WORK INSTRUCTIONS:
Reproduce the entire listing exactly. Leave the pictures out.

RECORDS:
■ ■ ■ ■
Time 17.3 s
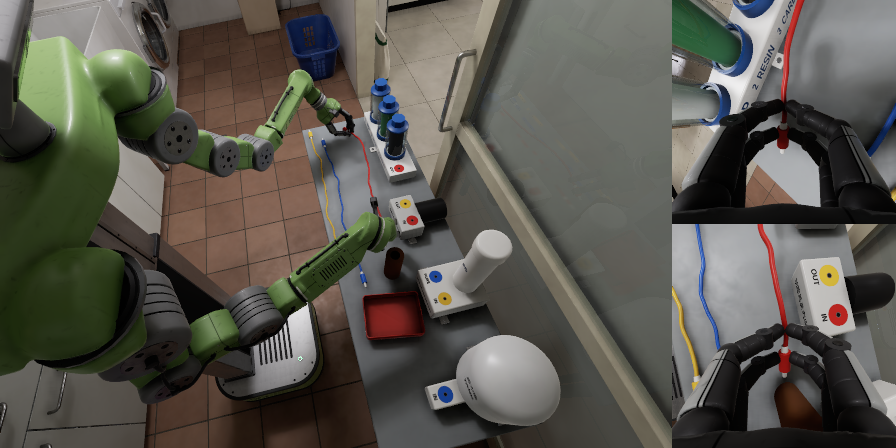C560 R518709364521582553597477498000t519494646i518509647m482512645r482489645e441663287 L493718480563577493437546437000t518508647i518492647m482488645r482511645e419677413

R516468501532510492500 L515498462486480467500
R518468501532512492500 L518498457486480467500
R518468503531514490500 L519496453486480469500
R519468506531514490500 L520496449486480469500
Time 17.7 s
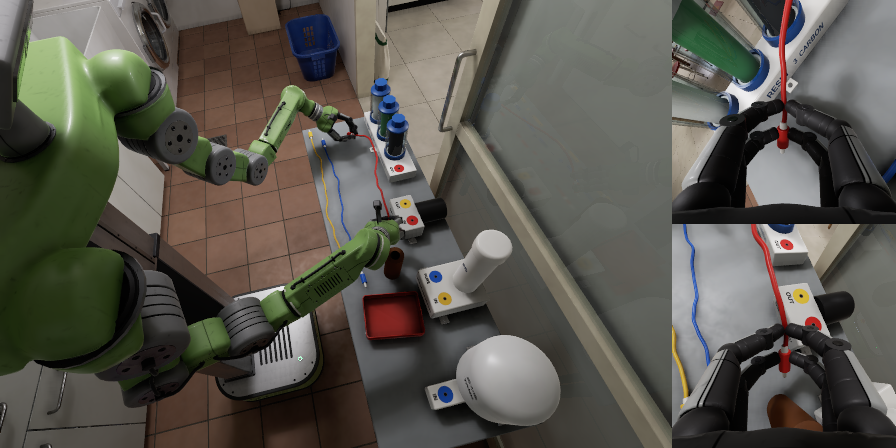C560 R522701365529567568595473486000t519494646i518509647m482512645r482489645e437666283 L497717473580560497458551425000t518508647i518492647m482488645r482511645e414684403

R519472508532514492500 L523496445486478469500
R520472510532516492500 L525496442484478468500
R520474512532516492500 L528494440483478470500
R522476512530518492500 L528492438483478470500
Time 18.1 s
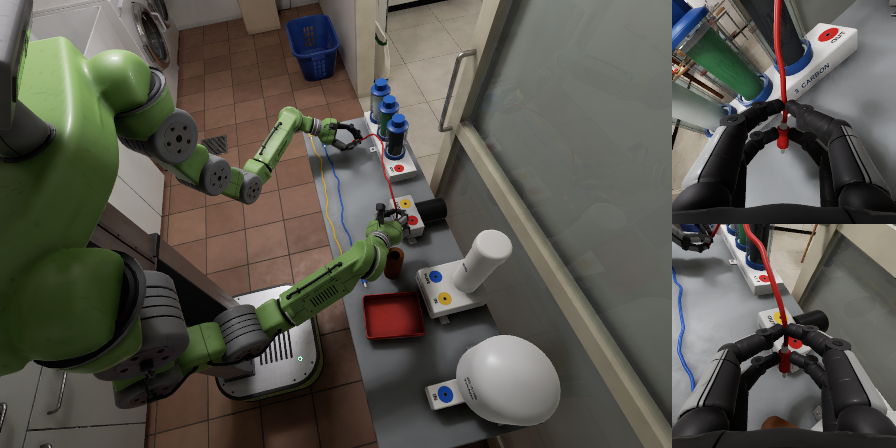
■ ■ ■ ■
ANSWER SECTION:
Time 17.3 s
C560 R518709364521582553597477498000t519494646i518509647m482512645r482489645e441663287 L493718480563577493437546437000t518508647i518492647m482488645r482511645e419677413

R516468501532510492500 L515498462486480467500
R518468501532512492500 L518498457486480467500
R518468503531514490500 L519496453486480469500
R519468506531514490500 L520496449486480469500
Time 17.7 s
C560 R522701365529567568595473486000t519494646i518509647m482512645r482489645e437666283 L497717473580560497458551425000t518508647i518492647m482488645r482511645e414684403

R519472508532514492500 L523496445486478469500
R520472510532516492500 L525496442484478468500
R520474512532516492500 L528494440483478470500
R522476512530518492500 L528492438483478470500
Time 18.1 s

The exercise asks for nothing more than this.